Assisted suicide makes for bad law and bad medicine. It is dangerous public policy that negatively impacts everyone and profoundly changes medicine’s role in society. Performing assisted suicides damages the physician-patient relationship and violates our calling to heal.
Many medical groups globally and in the United States reject assisted suicide. The World Medical Association (WMA), for example, recently announced its continuing firm opposition, writing “utmost respect has to be maintained for human life.” The WMA reached this conclusion after holding consultative conferences around the world, and states that the WMA position “is in accord with the views of most physicians worldwide.”
Domestically, groups including the American Medical Association, the National Hospice and Palliative Care Association, and the American College of Physicians, all oppose assisted suicide. The American Medical Association concisely states that “Physician-assisted suicide is fundamentally incompatible with the physician’s role as healer, would be difficult or impossible to control, and would pose serious societal risks.”
As part of my training, like many other physicians, I took the Hippocratic Oath seriously, promising “to do no harm.” Assisting a patient in procuring lethal drugs so he or she can commit suicide assuredly goes against that promise. Doctors should always offer healing and comfort to the sick, not a prescription for a lethal dose of barbiturates. Physicians who are willing to be an agent in their patients’ demise will not be trusted, and everyone will lose out.
Assisted-suicide laws require a physician’s prognosis of six months or less to live, but it isn’t realistic or fair to expect doctors to accurately predict a person’s lifespan when prognosticating is one of the most difficult tasks we face as physicians. Unless patients are within days of dying, it’s nearly impossible to provide an accurate prognosis for any particular individual.
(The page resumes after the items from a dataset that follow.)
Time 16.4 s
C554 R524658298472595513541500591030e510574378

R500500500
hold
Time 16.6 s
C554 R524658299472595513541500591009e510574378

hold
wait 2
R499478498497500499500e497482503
In Oregon, where assisted suicide was first legalized, patients have lived years after receiving but not using a lethal prescription. Tragically, we will never know how many who have prematurely ended their own lives based on a doctor’s educated best guess could have gone on to live much longer.
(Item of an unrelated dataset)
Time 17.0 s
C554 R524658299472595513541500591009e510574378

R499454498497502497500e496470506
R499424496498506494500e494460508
These policies are impossible to control because the supposed safeguards are ineffective. There is generally no requirement for psychiatric evaluation in these laws and one study showed that, in Oregon, some patients who were depressed received lethal drugs. There is no requirement for an impartial witness to observe whether the patient’s ingestion of the lethal drugs was in fact voluntary.
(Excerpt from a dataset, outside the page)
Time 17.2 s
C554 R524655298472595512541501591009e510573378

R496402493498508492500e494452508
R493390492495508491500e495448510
And medical records are also falsified because assisted suicide is not listed as the cause of death on the death certificate, but rather as an “underlying condition.” For all of these reasons and many more, assisted suicide has proven to be a practice for which there is little regulation or accountability.
Assisted suicide also allows physicians to discriminate against some of their most vulnerable patients. Ordinarily, if someone indicates that they want or intend to commit suicide, health professionals respond with crisis intervention. But not if the person is diagnosed with a terminal illness in a place where assisted suicide is legal. In these states, certain individuals suffering from suicidal ideation no longer receive the protection of suicide prevention services and can be encouraged toward death.
Considering the many dangers inherent with assisted suicide, it is not surprising that most physicians in the United States have not been eager to participate, even when the practice is legal. In 2017, Washington, D.C., legalized assisted suicide and required that doctors who wanted to perform assisted suicides register with the city. A year after the passage of the law, only two out of more than 11,000 practicing doctors in the area had registered for the program.
Most of us go into medicine because we want to save lives and provide appropriate, compassionate care to the sick and dying. Assisted suicide does not accomplish this; instead, it puts a great many who deserve our protection at risk for deadly harm.
• Frederick J. White, a physician, is a Louisiana delegate to the American Medical Association and is an associate member of the World Medical Association.